Stepping down to the RX 5700, AMD disables four CUs on the GPU, giving 2304 total streaming processor cores. That also reduces the texture unit count to 144 (some initial slides from AMD had the wrong figure for TMUs). It still comes with 8GB of 14GT/s GDDR6 memory and 64 ROPS, but clockspeeds are quite a bit lower at 1725MHz boost, 1465MHz base, and 1625MHz for the Game Clock. Using the boost clock, that gives the RX 5700 a peak performance of 7949 GFLOPS, with a substantially lower TBP of 180W. The initial launch price is set to be $379.

AMD is the first to manufacture a consumer graphics card that uses PCIe 4.0. That doubles the theoretical bandwidth compared to PCIe 3.0, though it's important to note that PCIe speed often isn't a major factor in gaming performance. Graphics cards have a bunch of high-speed VRAM to avoid transferring data over the PCIe bus as much as possible. That's because even an x16 PCIe 4.0 link can only transmit up to 31.51GB/s—a fraction of the bandwidth of the GDDR6 memory. There may be a few edge cases where PCIe 4.0 is useful (CrossFire, or GPU compute workloads), but they're more likely to be in the professional space than in consumer graphics.

All three 5700 models use the same 'Navi 10' GPU, which has a maximum of 40 CUs. It's manufactured using TSMC's latest and greatest 7nm FinFET process, the same process that's used on AMD's upcoming Ryzen 3000 CPUs—as well as Apple's A12 SOC that launched in September 2018. AMD lists the transistor count as 10.3 billion, with a die size of 251mm2. That's substantially smaller than Vega 10 (12.5 billion and 495mm2), and compared to Nvidia's TU106 in the RTX 2060/2070 (10.8 billion and 445mm2) AMD has only slightly fewer transistors packed into a far smaller area.


Those are the core specs, but there are a few extra pieces of information that aren't really covered. First, even though the theoretical performance per streaming core is the same—one FMA per clock—AMD has reworked the architecture relative to previous GPUs and claims 25 percent better IPC, and 50 percent better performance per watt.

You can't really compare raw GFLOPS or TFLOPS numbers (billions or trillions of floating point ops per second) among different GPUs anyway, because architectures behave differently. However, if AMD's 25 percent claim is accurate, that means the 9.75 TFLOPS RX 5700 XT should perform close to a 12.19 TFLOPS Vega GPU. The actual Vega 64 is rated at up to 12.66 TFLOPS, and AMD says the 5700 XT is typically slightly faster (though I haven't been able to verify those numbers yet). Keep in mind that Nvidia's GTX 1080 has a theoretical compute performance of 8873 GFLOPS, but outperforms the Vega 64 on average in our gaming tests, so Nvidia still appears to extract more real-world performance from its hardware.

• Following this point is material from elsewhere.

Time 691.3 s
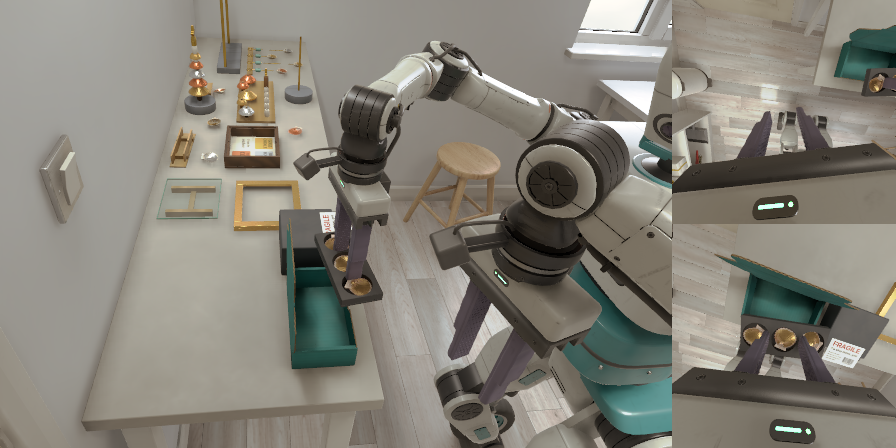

The second item is the new "Game Clock" specification. This is a conservative estimate of the typical clockspeeds users will get from the GPU while playing games. This is basically the same as Nvidia's boost clock—Nvidia's cards routinely run at speeds well above the rated boost clock in my experience—and as Nvidia puts it, it's better to under promise and over deliver than the other way around. So the Game Clock is a change of tune from previous AMD cards where the boost clock was more of an optimistic maximum clock for the GPU. There's just one problem.

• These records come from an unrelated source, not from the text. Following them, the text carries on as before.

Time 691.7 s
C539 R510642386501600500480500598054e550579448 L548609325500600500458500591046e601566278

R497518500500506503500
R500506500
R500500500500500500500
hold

AMD is reporting computational performance using the boost clock, or at least it used that number in its E3 press briefings and on the product specs pages. We can't say for certain what clockspeeds the Navi GPUs will use during gaming sessions, but AMD's own statements suggest the Game Clock is a better estimate than the boost clock. That would give the RX 5700 XT a rating of 8986 GFLOPS and the RX 5700 drops to 7488 GFLOPS. But keep in mind what I said just a moment ago about not being able to directly compare GFLOPS to determine gaming performance. Drivers and other elements still factor into the equation, even if Navi does deliver better throughput than previous AMD GPUs.